The devil is in the (protocol) details
What’s more problematic is the way Google decided to implement these features in the protocol. As GTalk is actually XMPP (with a couple of Google extensions), the good news is that Google continues using XMPP for the new features. The bad news is that Google completely ignored XMPP standard for voice and video (a.k.a Jingle RTP) sessions, and invented their own signalling.
To make matters worse, the way they decided to implement it is really screwed up. In a video call, there’s typically two media streams – one for video and one for audio (if you don’t want audio, you can set up just the video one). Google’s videochat also uses two streams – but, instead of signalling them as two jingle contents, they bundle all the information into one stream, and then have to do ugly hacks with transport candidate naming to distinguish between ports for each of those, and so on.)
All this can be worked around with, and while it will make everyone’s client into shpagetthi code for supporting such a twisted implementation, it can (and will) be solved. The real problem is that,they’ve decided on supporting only one codec, H.264/SVC that practically nobody uses (well, up until now), and that has no free implementations (apparently they’re using the codecs from Vidyo). They could’ve added additional support for any other codec (e.g. H.263, or Theora), that could be used when calling from/to non-gmail client) .. but they didn’t.
While they might have the best of intentions, this all looks very different from the “spirit of open communications” they’re mentioning. While it’s too late for them to change the signalling protocol, I hope they’ll be more sensible about the codecs, support more open (or at least more widely used) ones, and try to play nicer with the rest of us.

For everyone who hasn’t noticed.. SVC is an extended profile, its more complicated than the AVC profile that everyone does.
I wonder whey they used a special plugin when Flash already supports both webcams and streaming. It seems they could have just used flash and hit the platforms that flash is supported on.
Flash only supports streaming to the media server, meaning all the a/v traffic would have to go through Google’s servers. In Jingle, peers in the call communicate directly (unless they’re both behind very restrictive firewalls and have to use relaying).
In general, IMHO Flash streaming is not very well suited for voip use-cases, and when you do it, you end up with something like Tokbox.com (ie. have a central server that clients connect to, instead of a decentralized network). There’s some talk about Flash10 having better p2p support, but I guess that’s a long way coming.
Also, RTMP (protocol used by Flash for streaming) is completely closed, proprietary, and while Red5 (open-source flash media server clone) claims to support it, it’s still a lot worse choice than XMPP/RTP/H.264 (kudos to Google for at least attempting to do the right thing here).
When we started working on this, the Jingle RTP standards weren’t fully done yet.

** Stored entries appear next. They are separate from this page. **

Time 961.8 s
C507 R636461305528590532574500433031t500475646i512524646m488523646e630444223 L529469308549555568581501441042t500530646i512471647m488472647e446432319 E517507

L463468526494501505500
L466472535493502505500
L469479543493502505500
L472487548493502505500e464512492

Rather than try to hit a moving target, we revved our original Google Talk protocol.
Fortunately, as a web application, we can change the XMPP that we send from the server. So it’s not “too late” for us to change the signaling protocol.
Regarding the codec, we will add support for H.264/AVC and other codecs.
It’s great to hear you’ll add support for more common codecs!
It’s true that signalling protocol is not yet finalized, but it is mature, and you could’ve picked any version and said “we’re sticking to this one”. IMHO it would be closer to the current spec, easier for others to implement, and easier for you to upgrade later, if you so decide.
I’m glad to hear you haven’t given up on syncing with the Jingle XEP in the future. By “too late” I meant you now have protocol variant you’ll want to be backwards compatible. It’s not only a web-app, it’s a client communicating with other clients using a protocol – if you silently change it, all interop breaks. Being backwards compatible is not impossible, but it does mean more work.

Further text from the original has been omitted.